Rozdział 64
Gdy obudził się następnego dnia, do jego sypialni wpadały promienie słońca. Lekkie zasłony przy drzwiach francuskich były otwarte, gdy kładł się spać wczoraj wieczorem, a teraz usiadł powoli, niewyraźnie. Zbyt dużo drinków i bardzo późna noc sprawiły, że był niespokojny i w końcu zasnął o świcie.
Rozległy się podniecone dźwięki jego dzieci, a on ciekawie utykał do okien wychodzących na trawnik. Miał gołą klatkę piersiową, miał na sobie bokserki i zdał sobie sprawę, że zaczynał się robić chłód zimy. Wchodząc na balkon, spojrzał w dół na trawniki pod swoimi pokojami na drugim piętrze, roztargnionymi ruchami drapiąc się po owłosionej klatce piersiowej.
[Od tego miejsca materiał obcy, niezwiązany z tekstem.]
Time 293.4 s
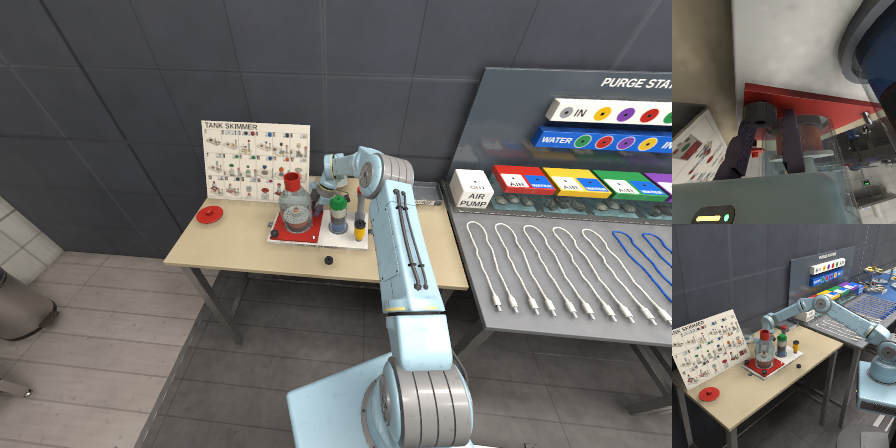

Jego żona i dzieci siedziały na trawie, w miejscu, które Prozerpina prawdopodobnie wyobrażała sobie jako odosobnioną część ogrodu. Nie miała pojęcia, że kiedy wyszedł na taras, miał dobry widok na swoją rodzinę. Ona wykonywała poranne ćwiczenia jogi, a dzieci się wygłupiały. Wszyscy byli w strojach do jogi, ale to giętkość jego żony sprawiła, że skupił się całkowicie na niej, jak uczeń zafascynowany pierwszym widokiem ponętnego ciała kobiety.